Cuando descubrí que tu camino era el enredo, que tu tranquilidad reposaba en los laberintos del drama, cuando entendí que encontrabas sosiego solo en la destartalada maraña del infortunio y me arrastrabas con mucho vértigo a las profundas aguas negras de tu rabioso palpitar, era muy tarde; ya me habías tragado y me sentí viajando a través de un intestino maloliente, deslizándome como una masa de comida corroída por los ácidos de la angustia, bañado en la gloria de la bilis y los refrescantes jugos gástricos; comprendí que era pura mierda en proceso y que necesitaba salir a cualquier costo.
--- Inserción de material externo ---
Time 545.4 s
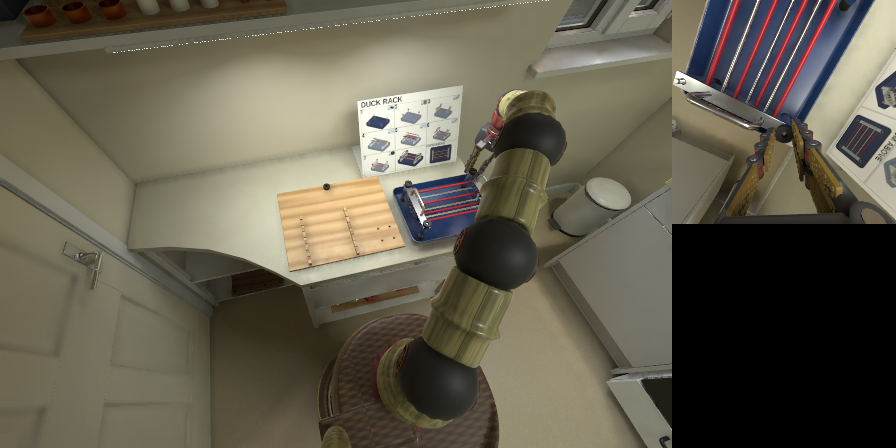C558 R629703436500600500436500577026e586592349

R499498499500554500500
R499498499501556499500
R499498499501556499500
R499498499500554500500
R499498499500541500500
No fue fácil habilitarme una salida, desensalchicharme, romper la placenta vociferante de tu cuerpo; no fue fácil abrirme paso a través de tus tripas congestionadas, ni superar el poder hipnótico de tus esfínteres, ni la tibieza amarilla de tus grasas.
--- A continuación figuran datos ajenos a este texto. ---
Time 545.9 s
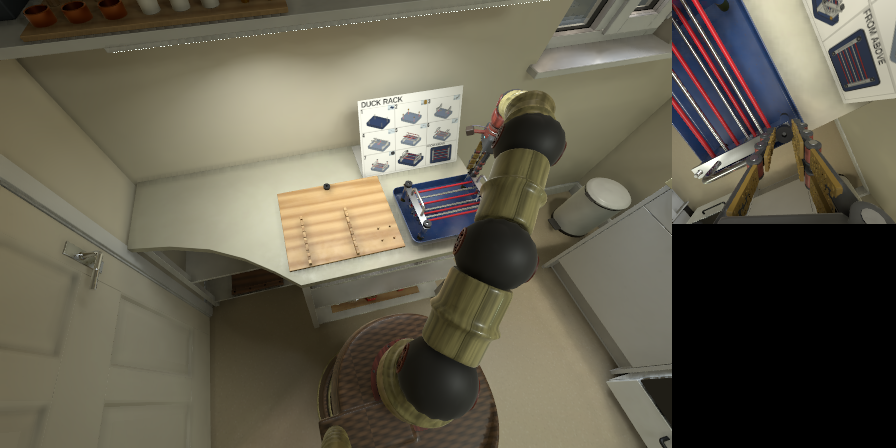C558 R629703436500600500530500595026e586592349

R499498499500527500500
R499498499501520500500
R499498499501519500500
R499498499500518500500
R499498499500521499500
No tuve la paciencia y te rompí: nací de una cesárea realizada desde adentro, puñaladas al revés, socavando con uñas y dientes; no había otra forma, ni tampoco conozco a nadie que haya lubricado alguna vez una salida.
Pero aún no logro librarme de este olor que me dejaste, de este aliento a interior de víscera, a carne abandonada. Amor, por favor ¡Líbrame de esta descomposición!